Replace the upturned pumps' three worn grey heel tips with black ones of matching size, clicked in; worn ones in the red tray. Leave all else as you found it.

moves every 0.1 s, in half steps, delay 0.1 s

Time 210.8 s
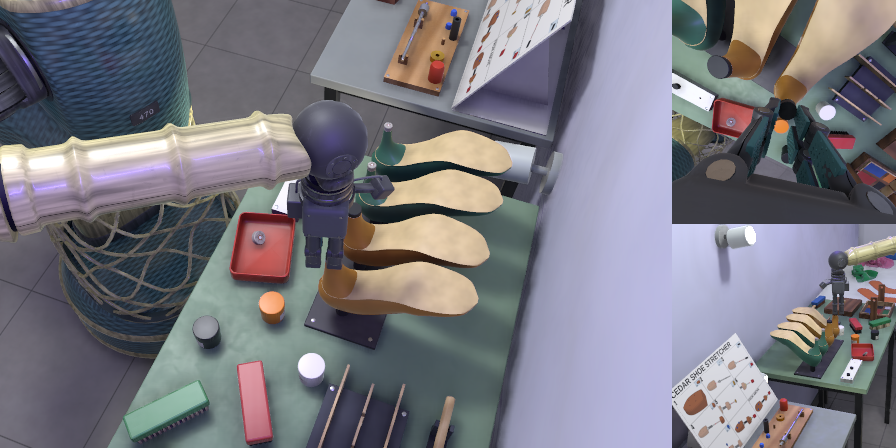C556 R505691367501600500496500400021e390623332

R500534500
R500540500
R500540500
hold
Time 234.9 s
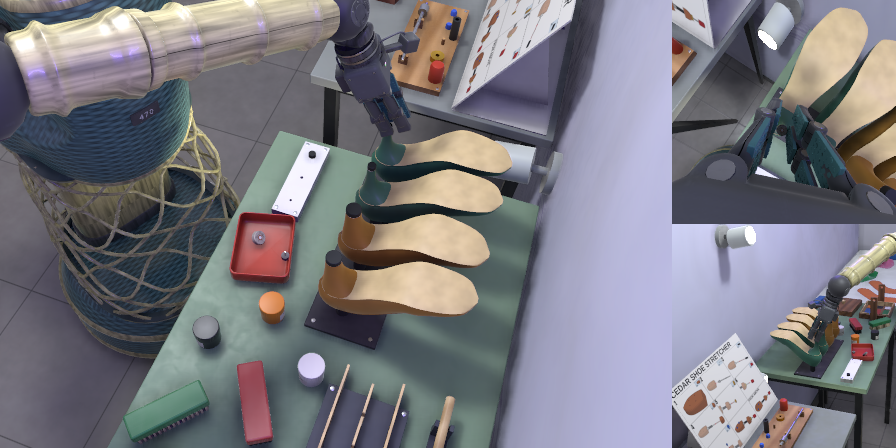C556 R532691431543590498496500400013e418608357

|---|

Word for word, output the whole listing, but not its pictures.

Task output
Replace the upturned pumps' three worn grey heel tips with black ones of matching size, clicked in; worn ones in the red tray. Leave all else as you found it.

moves every 0.1 s, in half steps, delay 0.1 s

Time 210.8 s
C556 R505691367501600500496500400021e390623332

R500534500
R500540500
R500540500
hold
Time 234.9 s
C556 R532691431543590498496500400013e418608357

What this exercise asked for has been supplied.